Minimap2 Tutorial

Overview of Minimap2

Minimap2 is a versatile and efficient bioinformatics tool designed for the alignment of DNA or mRNA sequences against a large reference database. It is capable of handling various types of sequences, including short reads of at least 100 base pairs (bp), long genomic reads with an error rate of around 15%, full-length noisy Direct RNA or cDNA reads, and even assembly contigs or full chromosomes that can be hundreds of megabases long.

One of the key strengths of Minimap2 is its ability to perform split-read alignment, which is crucial for identifying structural variations in the genome. It also employs a concave gap cost model for long insertions and deletions, which helps in accurately aligning sequences with large gaps. The tool introduces new heuristics to minimize spurious alignments, ensuring that the results are as accurate as possible.

Minimap2 stands out for its speed and accuracy. It is reported to be three to four times faster than mainstream short-read mappers while maintaining comparable accuracy. When it comes to long-read genomic or cDNA mappers, Minimap2 is at least 30 times faster and achieves higher accuracy, outperforming most aligners that specialize in one type of alignment.

The tool's capability stems from a fast base-level alignment algorithm and an accurate chaining algorithm. The Suzuki–Kasahara algorithm, which is part of Minimap2, significantly improves the performance of base-level alignment, making it possible to handle alignments involving very long introns that were previously too slow to process. The chaining algorithm of Minimap2 is not only fast but also highly accurate on its own, often more accurate than other long-read mappers.

Minimap2 is also a versatile mapper and pairwise aligner for nucleotide sequences. It can be used as a read mapper, long-read overlapper, or a full-genome aligner. Its general form allows it to be adapted to non-typical data types such as spliced reads and multiple reads per fragment, extending its applicability to a wide range of use cases.

The tool is available on GitHub, and supplementary data and information can be found in the Bioinformatics journal online.

Installation

To install Minimap2, you will need to visit the GitHub repository at https://github.com/lh3/minimap2. The repository contains the source code and instructions for compiling and installing the tool on your system.
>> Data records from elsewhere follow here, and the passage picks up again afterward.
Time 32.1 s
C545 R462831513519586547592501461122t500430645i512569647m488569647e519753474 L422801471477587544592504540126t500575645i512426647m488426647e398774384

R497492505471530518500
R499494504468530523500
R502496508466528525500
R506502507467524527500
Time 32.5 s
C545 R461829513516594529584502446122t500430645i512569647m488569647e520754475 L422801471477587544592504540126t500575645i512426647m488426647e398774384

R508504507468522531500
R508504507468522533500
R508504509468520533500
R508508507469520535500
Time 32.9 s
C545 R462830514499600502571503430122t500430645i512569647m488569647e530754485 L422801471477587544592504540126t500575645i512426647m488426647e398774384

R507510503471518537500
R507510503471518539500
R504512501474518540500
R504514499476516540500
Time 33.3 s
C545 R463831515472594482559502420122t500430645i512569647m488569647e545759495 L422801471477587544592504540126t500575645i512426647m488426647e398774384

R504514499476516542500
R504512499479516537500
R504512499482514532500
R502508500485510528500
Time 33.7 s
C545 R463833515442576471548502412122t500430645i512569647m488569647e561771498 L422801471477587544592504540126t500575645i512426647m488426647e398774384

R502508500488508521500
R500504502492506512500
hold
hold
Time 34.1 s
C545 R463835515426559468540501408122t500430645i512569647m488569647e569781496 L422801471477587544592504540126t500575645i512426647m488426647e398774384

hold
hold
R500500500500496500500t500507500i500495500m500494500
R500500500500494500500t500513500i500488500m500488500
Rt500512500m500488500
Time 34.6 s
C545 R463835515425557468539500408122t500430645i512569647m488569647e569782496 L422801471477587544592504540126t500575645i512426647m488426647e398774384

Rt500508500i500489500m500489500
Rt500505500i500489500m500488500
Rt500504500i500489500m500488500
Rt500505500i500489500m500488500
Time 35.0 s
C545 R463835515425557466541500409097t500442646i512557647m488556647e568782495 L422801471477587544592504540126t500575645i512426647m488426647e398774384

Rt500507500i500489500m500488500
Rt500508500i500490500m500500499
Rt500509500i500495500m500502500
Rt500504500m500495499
Minimap2 can be compiled using make and is designed to work on Unix-like operating systems. Precompiled binaries may also be available for download, which can simplify the installation process for users who do not wish to compile the software from source.

Quick Start

Once Minimap2 is installed, you can quickly start aligning sequences by using the command line interface. The basic usage involves specifying the reference database and the query sequences. Minimap2 supports various file formats, including FASTA, FASTQ, and SAM/BAM for input and output.

A simple command to align reads to a reference might look like this:

minimap2 -ax map-ont reference.fa reads.fq > alignment.sam

In this example, -ax map-ont specifies the preset for Oxford Nanopore reads, reference.fa is the reference database in FASTA format, and reads.fq is the file containing the reads in FASTQ format. The output is directed to alignment.sam, which is a SAM file containing the alignments.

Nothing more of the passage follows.